Green field (Photo by Edwin Remsberg).

This article originally appeared in Lancaster Farming, Southern Edition, Saturday, July 4, 2015.


On May 29, 2015, an Oregon Federal court issued its ruling in Schultz Family Farms, LLC v. Jackson County, addressing two legal topics seen frequently lately in the agriculture world: genetically modified crops and right to farm laws. The lawsuit began when the plaintiffs, several growers of genetically modified alfalfa in Jackson County, filed suit challenging the validity of Jackson County Ordinance 635, where voters approved a May 20, 2014, ban on growing genetically engineered plants in Jackson County. The ordinance was scheduled to take affect on June 5, 2015.


The court’s decision focused on the statutory construction of the Right to Farm Act, Jackson County Ordinance 635, and Oregon Senate Bill 863. First, the Court found that Oregon’s Right to Farm Act is meant to “protect farms and farming practices from urban encroachment” and that the legislature intended to protect farming practices “critical to the economic welfare of the state from the expansion of residential urban uses” of said land. The court further discussed the importance of the exception provided by the legislature based on farming practices which cause “damage to commercial agriculture.” The court provided that this exception shows that the Right to Farm Act does not protect just any farming practice.


The court then turned to Jackson County Ordinance 635 to determine its validity under the Right to Farm Act. Under the ordinance, it is a “violation for any person or entity to propagate, cultivate, raise, or grow genetically engineered plants within Jackson County.” “Genetically engineered” is defined as the “modification of living plants and organisms by genetic engineering, altering or amending DNA using recombinant DNA technology such as gene deletion…”. The ordinance goes on to state that its primary purpose is to protect local farmers from “significant economic harm” which could be caused by “genetic drift” from GE crops.

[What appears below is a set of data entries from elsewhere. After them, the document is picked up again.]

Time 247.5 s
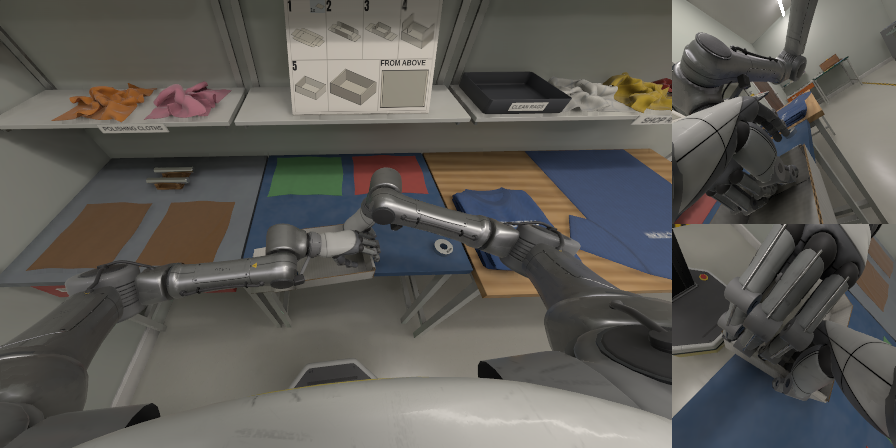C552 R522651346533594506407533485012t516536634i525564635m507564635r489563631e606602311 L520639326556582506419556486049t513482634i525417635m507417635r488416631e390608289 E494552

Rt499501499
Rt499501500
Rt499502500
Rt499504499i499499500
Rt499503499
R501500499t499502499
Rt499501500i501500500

Shovel in the middle of a field of crops (Photo by Edwin Remsberg).

Based on the text of both the Right to Farm Act and Ordinance 635, the court found that the ordinance intends to protect commercial agricultural products and falls under the exception in the Right to Farm Act.

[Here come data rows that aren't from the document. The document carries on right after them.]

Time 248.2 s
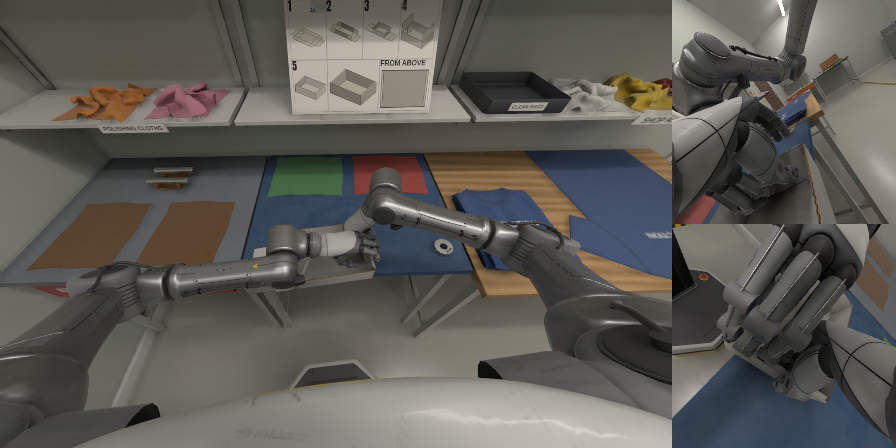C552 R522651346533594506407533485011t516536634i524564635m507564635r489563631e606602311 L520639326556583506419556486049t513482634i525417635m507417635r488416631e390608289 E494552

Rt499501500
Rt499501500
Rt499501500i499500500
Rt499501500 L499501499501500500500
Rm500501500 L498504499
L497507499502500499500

In 2013, Oregon passed Senate Bill 863 which specifically related to local ordinances preventing the production or use of various types of agriculture seed. The plaintiffs claimed that Senate Bill 863 applied to Jackson County Ordinance 635. However, the court found that it was the intent of the legislature to allow the ordinance to go forward based on testimony that the intent of Senate Bill 863 was to “preempt counties from adopting their own ban on genetically engineered products with the exception of the election in Jackson County that’s already on the ballot.” The court said that it was clear that the Senate Bill was meant to preempt counties and other local government from enacting their own bans on GE seeds, but it was clear from the legislative intent that the legislature meant to carve out Jackson County Ordinance 635.


Ultimately, the Court determined that the Right to Farm Act does not prevent the ordinance, and that the ordinance is specifically authorized by Senate Bill 863. It is important to keep an eye on cases like this which happen in specific counties or regions throughout the country because although they are specific geographically, more and more have come up in past years and have the potential to be picked up by legislatures or government entities elsewhere. With issues like GE seeds and crops on the rise as well as right to farm law issues (which most states have), agriculture producers should stay abreast of the litigation and legal challenges arising not only in their own backyards but also those throughout the country.